Constraint on ultralight Nelson-Barr dark matter from time-dependent nuclear decay

TL;DR

This paper explores how ultralight scalar dark matter in the Nelson-Barr framework could cause observable periodic variations in nuclear decay rates, providing new constraints based on experimental data.

Contribution

It introduces a novel connection between Nelson-Barr dark matter and time-dependent nuclear decay rates, deriving bounds from experimental decay data.

Findings

Derived new exclusion bounds on Nelson-Barr dark matter parameters.

Showed that scalar DM induces periodic modulations in nuclear decay rates.

Linked decay anomalies to ultralight scalar dark matter effects.

Abstract

Many experiments have notably reported anomalies in radioactive decay rates with periodic variations and challenged the traditional belief of time-independent decays.

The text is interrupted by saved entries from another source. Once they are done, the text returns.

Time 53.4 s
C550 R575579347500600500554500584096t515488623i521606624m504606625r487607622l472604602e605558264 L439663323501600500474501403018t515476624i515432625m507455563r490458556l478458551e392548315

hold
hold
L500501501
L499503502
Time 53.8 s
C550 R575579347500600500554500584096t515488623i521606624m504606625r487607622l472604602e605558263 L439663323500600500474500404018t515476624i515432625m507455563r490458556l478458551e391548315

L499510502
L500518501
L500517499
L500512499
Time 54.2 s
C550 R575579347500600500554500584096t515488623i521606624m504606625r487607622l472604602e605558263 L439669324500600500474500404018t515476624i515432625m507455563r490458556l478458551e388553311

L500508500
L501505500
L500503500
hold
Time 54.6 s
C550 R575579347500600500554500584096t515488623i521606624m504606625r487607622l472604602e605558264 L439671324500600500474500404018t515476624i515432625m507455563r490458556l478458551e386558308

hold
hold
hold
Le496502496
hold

This periodicity could potentially be explained by the presence of a periodic dark matter (DM) candidate. In this work, we investigate the impact of time-dependent nuclear decay rates on the ultralight scalar DM in Nelson-Barr solution to the strong CP problem. The light scalar DM field in this framework induces periodic modulations of both CKM matrix elements and quark mass parameters. These modulations generate corresponding periodic perturbations in the neutron-proton mass difference and nuclear binding energies. Consequently, nuclear decay rates receive oscillating residuals. By analyzing the tritium decay rate, we derive new exclusion bounds on the Nelson-Barr DM parameters.